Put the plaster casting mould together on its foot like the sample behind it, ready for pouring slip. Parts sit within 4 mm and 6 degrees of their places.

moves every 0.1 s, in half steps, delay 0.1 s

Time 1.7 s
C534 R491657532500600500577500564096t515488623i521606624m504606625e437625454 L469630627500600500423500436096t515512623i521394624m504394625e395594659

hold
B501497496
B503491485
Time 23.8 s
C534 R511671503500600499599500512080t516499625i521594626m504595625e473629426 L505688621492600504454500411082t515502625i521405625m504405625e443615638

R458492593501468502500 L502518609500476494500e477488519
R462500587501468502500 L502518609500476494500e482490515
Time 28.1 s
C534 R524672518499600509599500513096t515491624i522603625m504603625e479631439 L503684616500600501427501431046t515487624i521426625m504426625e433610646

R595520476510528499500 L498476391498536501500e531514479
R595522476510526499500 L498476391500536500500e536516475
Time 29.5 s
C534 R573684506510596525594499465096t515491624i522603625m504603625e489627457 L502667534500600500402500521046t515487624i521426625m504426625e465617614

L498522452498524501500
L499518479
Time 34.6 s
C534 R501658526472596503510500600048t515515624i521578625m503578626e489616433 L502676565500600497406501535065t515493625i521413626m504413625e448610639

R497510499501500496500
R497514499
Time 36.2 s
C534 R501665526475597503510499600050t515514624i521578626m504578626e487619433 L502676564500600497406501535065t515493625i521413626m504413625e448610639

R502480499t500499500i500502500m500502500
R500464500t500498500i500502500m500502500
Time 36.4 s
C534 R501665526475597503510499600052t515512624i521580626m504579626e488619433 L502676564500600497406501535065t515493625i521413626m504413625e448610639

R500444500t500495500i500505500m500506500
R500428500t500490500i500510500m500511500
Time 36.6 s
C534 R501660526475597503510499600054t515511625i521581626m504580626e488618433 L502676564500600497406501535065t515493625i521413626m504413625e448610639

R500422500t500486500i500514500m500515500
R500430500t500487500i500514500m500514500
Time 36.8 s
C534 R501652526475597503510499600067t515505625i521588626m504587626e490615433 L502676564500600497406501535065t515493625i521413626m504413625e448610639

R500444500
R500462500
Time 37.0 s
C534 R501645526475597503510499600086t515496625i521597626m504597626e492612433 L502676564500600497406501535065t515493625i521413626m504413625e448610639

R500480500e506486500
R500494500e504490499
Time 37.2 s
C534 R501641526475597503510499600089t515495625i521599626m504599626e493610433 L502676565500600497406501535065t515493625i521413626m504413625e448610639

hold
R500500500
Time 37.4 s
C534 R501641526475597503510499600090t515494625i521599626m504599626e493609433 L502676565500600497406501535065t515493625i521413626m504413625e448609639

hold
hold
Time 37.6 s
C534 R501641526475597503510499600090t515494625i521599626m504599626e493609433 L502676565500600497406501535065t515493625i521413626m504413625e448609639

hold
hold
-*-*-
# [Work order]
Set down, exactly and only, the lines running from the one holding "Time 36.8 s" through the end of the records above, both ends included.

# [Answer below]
Time 36.8 s
C534 R501652526475597503510499600067t515505625i521588626m504587626e490615433 L502676564500600497406501535065t515493625i521413626m504413625e448610639

R500444500
R500462500
Time 37.0 s
C534 R501645526475597503510499600086t515496625i521597626m504597626e492612433 L502676564500600497406501535065t515493625i521413626m504413625e448610639

R500480500e506486500
R500494500e504490499
Time 37.2 s
C534 R501641526475597503510499600089t515495625i521599626m504599626e493610433 L502676565500600497406501535065t515493625i521413626m504413625e448610639

hold
R500500500
Time 37.4 s
C534 R501641526475597503510499600090t515494625i521599626m504599626e493609433 L502676565500600497406501535065t515493625i521413626m504413625e448609639

hold
hold
Time 37.6 s
C534 R501641526475597503510499600090t515494625i521599626m504599626e493609433 L502676565500600497406501535065t515493625i521413626m504413625e448609639

hold
hold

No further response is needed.